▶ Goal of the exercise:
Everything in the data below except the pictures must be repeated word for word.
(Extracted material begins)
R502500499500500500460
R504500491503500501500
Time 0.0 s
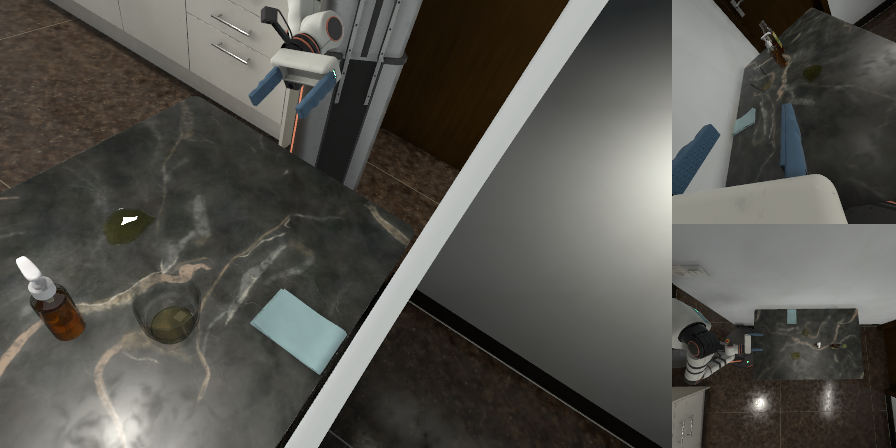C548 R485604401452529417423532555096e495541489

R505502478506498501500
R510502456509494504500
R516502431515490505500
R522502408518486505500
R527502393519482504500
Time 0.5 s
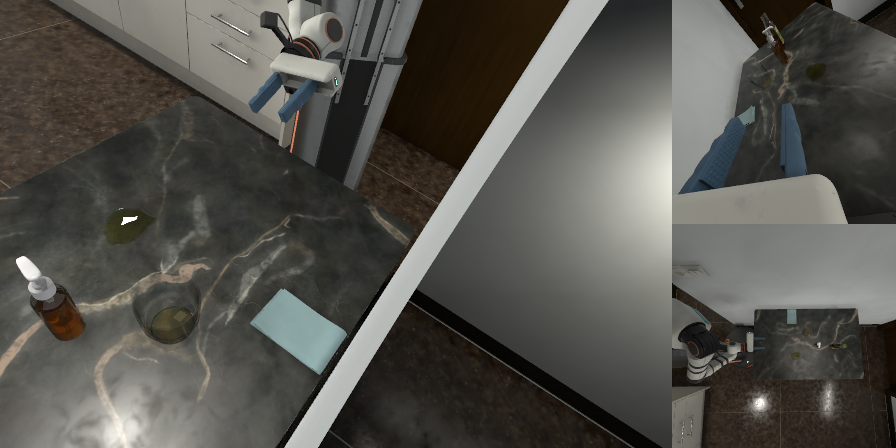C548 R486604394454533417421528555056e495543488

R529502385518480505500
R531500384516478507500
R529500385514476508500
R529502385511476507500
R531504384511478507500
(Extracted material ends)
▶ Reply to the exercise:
R502500499500500500460
R504500491503500501500
Time 0.0 s
C548 R485604401452529417423532555096e495541489

R505502478506498501500
R510502456509494504500
R516502431515490505500
R522502408518486505500
R527502393519482504500
Time 0.5 s
C548 R486604394454533417421528555056e495543488

R529502385518480505500
R531500384516478507500
R529500385514476508500
R529502385511476507500
R531504384511478507500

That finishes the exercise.